Enjoy your new puppy, she'll be the dog you want in no time :-)

Terri Arnold's books/videos have some great exercises to teach focus and attention.

http://www.dogwise.com/ItemDetails.cfm?ID=A240&AffiliateID=4507...

she has only been with you less then a week.  Take it easy with her, I think she needs to get used to her enviorment, and you and her surroundings.  She is sooo cute and I love her outfit.  Maybe she is confused with all this new stuff?  I would go very easy with her, and try not to get frustrated.  I amnot sure how old you said she was, but if she has come from another home with basically no real training, she is going to need time.  Maybe Obedience training might be a good start?...Just be patient and give her lots of loving and of course training, but I think she just needs some more time...Just my opinion of course...

sweet socked up baby....you are headstrong for sure.

I think she will be fine, you just keep on being firm.

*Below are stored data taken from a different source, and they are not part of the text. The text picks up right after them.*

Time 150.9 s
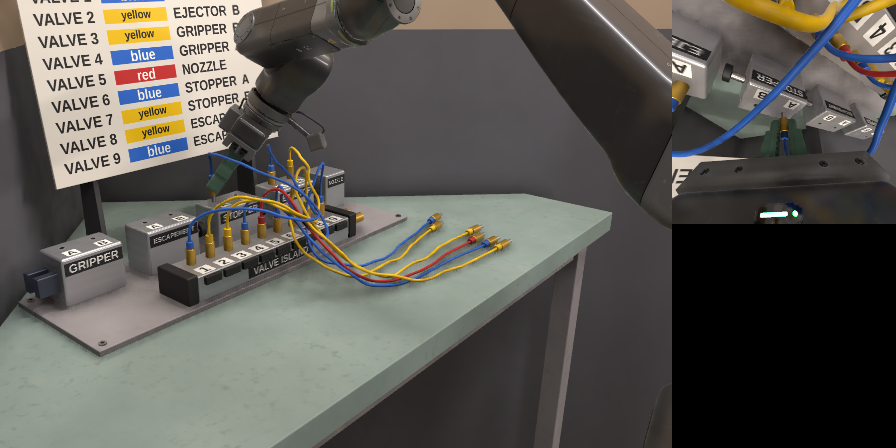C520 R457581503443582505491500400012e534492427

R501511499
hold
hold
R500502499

What a cute puppy!  I agree that a puppy class would be a great start.  Remember, she's just a baby and everything is new to her now.  I know how I would feel if I was dropped off with people I didn't know and an environment that was totally foreign to me.  She's going to need a little time to feel like she's safe and "at home"....and to learn the house rules.  Right now she doesn't have a clue.  Her name is nothing more that a "sound" to her right now.  It has no meaning.  You can start by calmly sitting on the floor with a bunch of small treats.  Say her name and each time she looks at you...treat.  She'll start to associate that sound and you with good things.  If you do this a few times a day, I'll bet in no time she'll know her name.  I personally would not be putting any puppy (especially one in a whole new environment) in a submissive position.  I assume that she was lunging and barking when on the couch because she had no idea what you were asking her to do.  You can train "off" so she does put some meaning with the word, and that should prevent this behavior going forward.  She just needs to understand exactly what you are expecting her to do (and for now you'll probably have to show her).  Then when she does it, reward & praise.  She'll get it.  Good luck....new puppies can be a challenge, but worth every bit of it.
Too stinking cute!!!  I know I'd never get socks on Oliver, much as I'd like to some times!!  The sweatshirt - no way with that either!!! 
She's just adorable.  Remember the first step is to make her feel secure and to allow her to bond with you.  I would make her go everywhere you go (even to the bathroom) for a while.  If you have to tether her to you, do so.  This will give her the message that she needs to pay attention to you and submit to your wishes.  Be patient; it's so early yet.  Have fun with her.
4 months IS a little puppy. She is not going to learn to mind in a couple of days. No dog is.  You need to be much more patient.  Some things an individual dog 'catches on to' really quickly and some that same dog needs more practice with. Some dogs challenge authority and some don't.  Some are just so eager to please and some are more into themselves. My advice would be let her gently settle into your home and feel comfortable, to insist that she move when you want her to, make her wait as you put her food down, talk to her, and love her.
I am being patient with her.. I know its gonna be a period of adjustment. I guess were both learning about each other. I just have never gotten an older puppy. So by this time with my other dogs we were at a different place. I will continue to give her some time to adjust to us. I like the idea of having her go with me everywhere to develop a relationship. I never would have thought of that. I guess I'm just projecting my prior experiences onto her and I need to let us develop at our own pace. I am just so excited to work with her because I know she is so smart. Thank you for your advice. It realy helped me put things into a different perspective. I was two close to the trees to to see the forrest.